Carbs
Are Carbohydrates Bad?
Finding good carbohydrates isn’t just easy—it’s critically important! Carbs are your body’s primary fuel!
People who think for themselves should dismiss as quackery any fad diet that advocates for avoiding them. The good ones are in the best plant foods on this planet: vegetables, fruits, whole grains, and beans/legumes.
In Babylon, that’s what the Bible’s Daniel and his friends ate, complex carbs, finding strength and vigor and leanness after 10 days avoiding the king’s meat and wine. After three years, the king found them 10 times better in wisdom than the most learned men in the kingdom.
The idea promoted especially by the late Dr. Robert Atkins, that we should avoid carbs, is a dangerous notion that defies nature, outlaws very nutritious foods, and promotes over-consumption of animal products that are closely linked to disease. The idea of manipulating the body into “ketosis” (denying the body carbs to increase fat burning) is an unnatural condition, the effects of which have not been studied.
You have available to you much more natural and safe, and equally effective, ways to lose weight without hurting your body.

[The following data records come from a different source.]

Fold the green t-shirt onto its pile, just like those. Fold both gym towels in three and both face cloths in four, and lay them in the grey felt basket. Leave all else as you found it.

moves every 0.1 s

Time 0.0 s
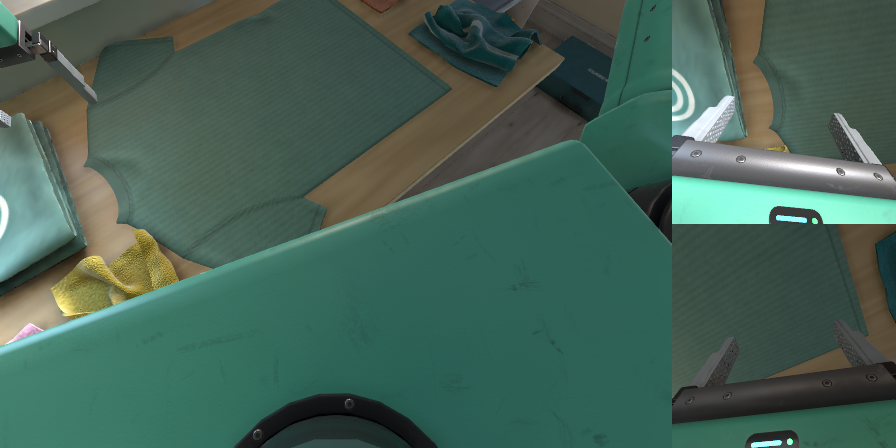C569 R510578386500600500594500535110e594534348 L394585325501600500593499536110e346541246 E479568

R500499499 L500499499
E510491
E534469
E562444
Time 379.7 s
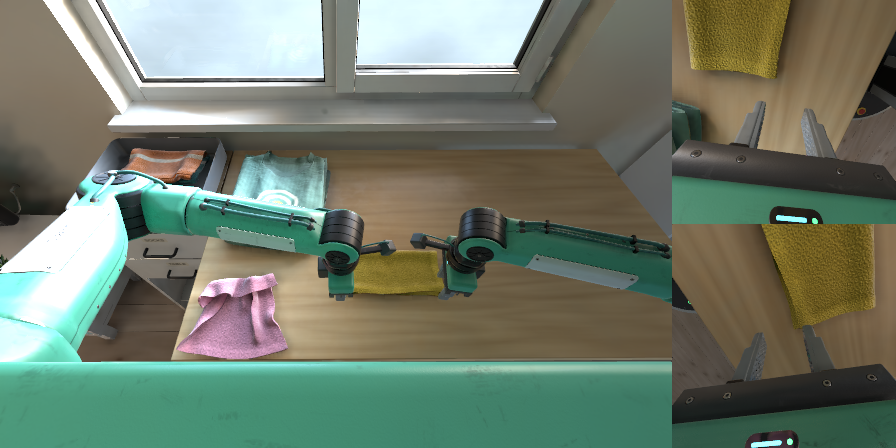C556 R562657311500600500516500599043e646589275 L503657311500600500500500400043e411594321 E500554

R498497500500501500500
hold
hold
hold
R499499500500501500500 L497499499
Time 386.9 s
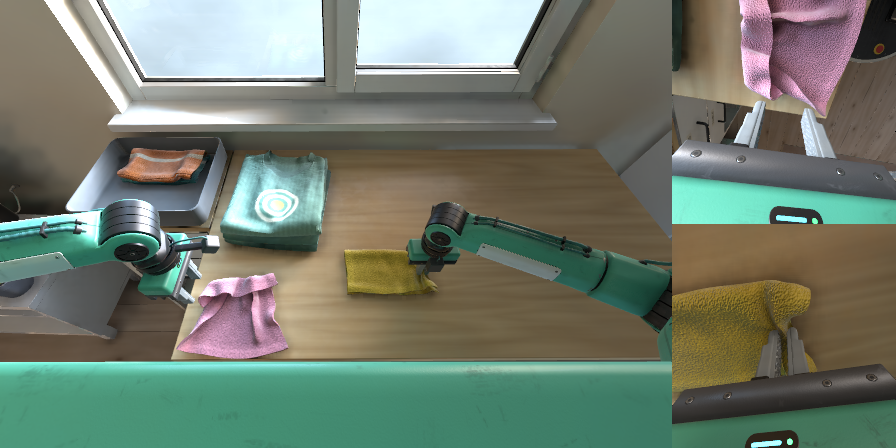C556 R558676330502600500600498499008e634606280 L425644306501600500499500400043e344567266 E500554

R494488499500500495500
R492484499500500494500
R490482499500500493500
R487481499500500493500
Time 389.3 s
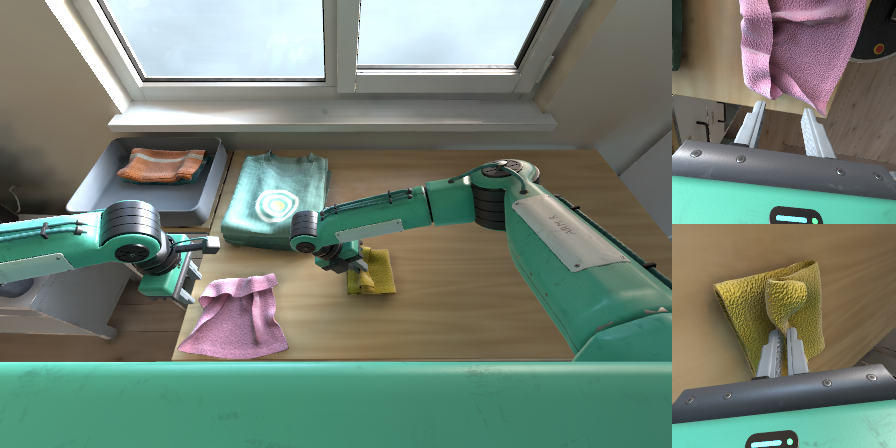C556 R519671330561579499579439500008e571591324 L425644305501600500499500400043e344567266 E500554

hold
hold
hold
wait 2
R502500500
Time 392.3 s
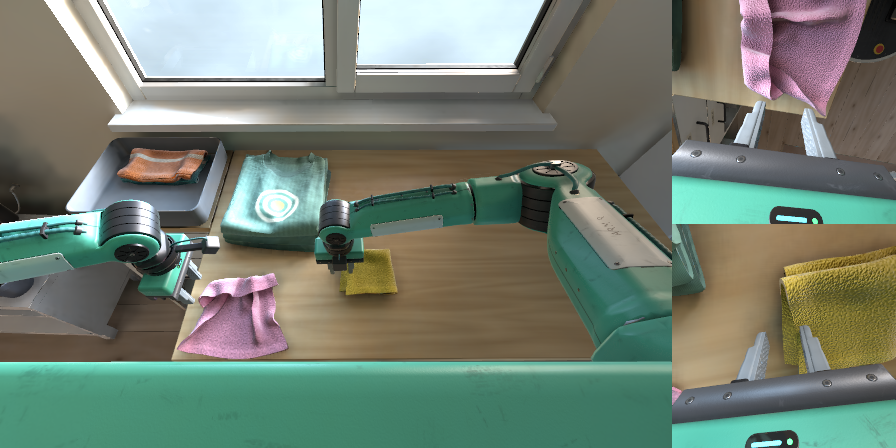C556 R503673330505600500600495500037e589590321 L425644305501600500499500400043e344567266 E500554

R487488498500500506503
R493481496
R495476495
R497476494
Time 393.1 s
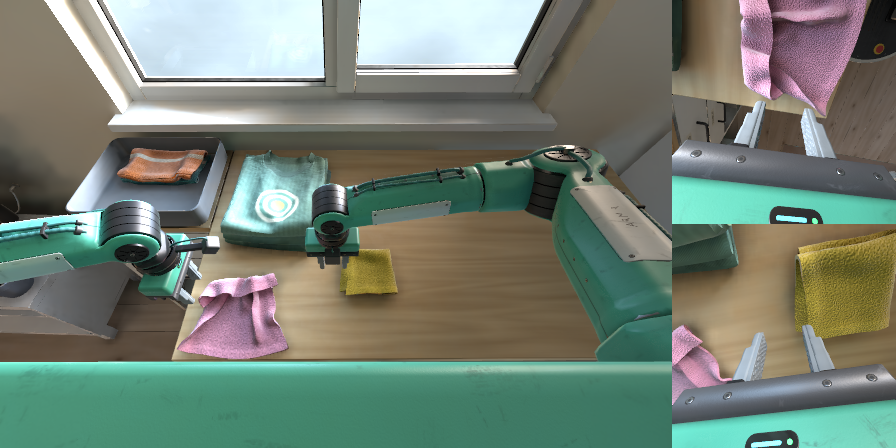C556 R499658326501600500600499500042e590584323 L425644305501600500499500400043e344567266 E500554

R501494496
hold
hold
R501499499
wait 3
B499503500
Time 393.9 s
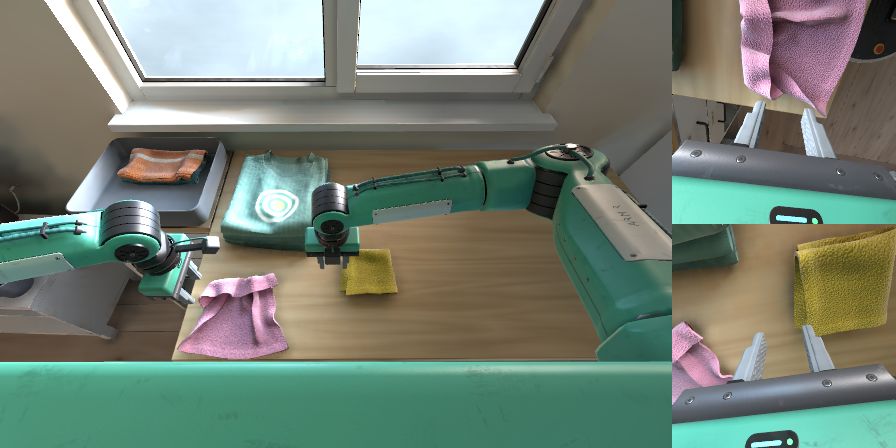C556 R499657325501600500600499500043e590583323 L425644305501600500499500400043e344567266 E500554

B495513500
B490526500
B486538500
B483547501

Like eating a natural, whole-foods diet high in low-calorie, high-fiber foods like greens, vegetables, fruits, and legumes.
Finding good carbs is important if you want a healthy diet, since they provide the body with fuel for physical activity and proper organ function. The best sources of carbs deliver essential vitamins and minerals, fiber, and a host of important phytonutrients. They are “high octane” fuel, the most desirable energy source.

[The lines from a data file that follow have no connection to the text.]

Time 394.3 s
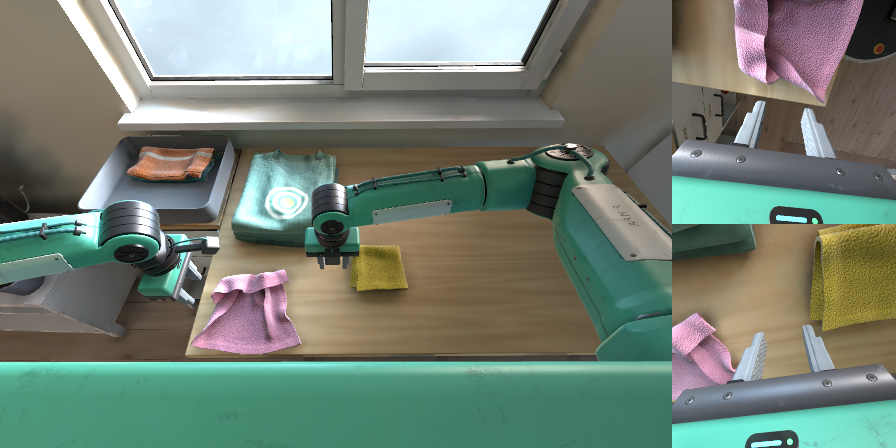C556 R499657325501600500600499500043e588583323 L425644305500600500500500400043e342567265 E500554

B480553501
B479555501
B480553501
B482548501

If you don’t get enough carbohydrates, your body takes from protein and fat to supply necessarily glucose. When you’ve depleted your stored glucose in muscle and lean tissue, your body will burn muscles and organs to supply energy. Then, your basal metabolic rate drops because you have less lean muscle burning calories, and your body reacts to perceived starvation by slowing down metabolism and other functions.
Much has been studied recently about glycemic load, which is how fast and how far foods spike blood sugar. The carbs to avoid are french fries, refined breads, cereals, white rice and pasta, juices, and cookies, candy, cake, etc. Baked potatoes should be eaten only sparingly, with plenty of non-starchy vegetables in the meal. But oatmeal, whole-grain bread, brown rice, high-fiber vegetables and fruits, bran cereals, and legumes are low- and medium-glycemic index foods that are part of an excellent diet.
Fact:
Carbohydrates are good food—if they’re not refined!

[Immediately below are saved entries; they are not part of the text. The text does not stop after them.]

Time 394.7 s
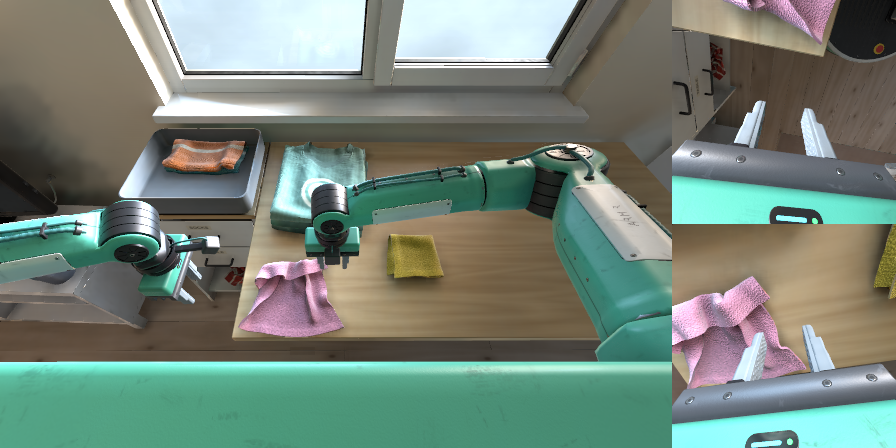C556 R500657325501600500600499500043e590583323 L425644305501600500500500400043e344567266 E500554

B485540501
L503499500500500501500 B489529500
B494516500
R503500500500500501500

Finding good carbs is vital, and they have been consumed plentifully by the longest-living cultures of the world for millenia. They are critically important building blocks of life, and in their natural and whole state, they should be consumed plentifully for energy and vitality. We should avoid them only when they are processed and refined, such as in the case of white flour (wheat with the bran and germ removed). We should also limit concentrated sweeteners (honey, maple syrup, etc.)—even when they are unrefined—to avoid risk for disease such as diabetes.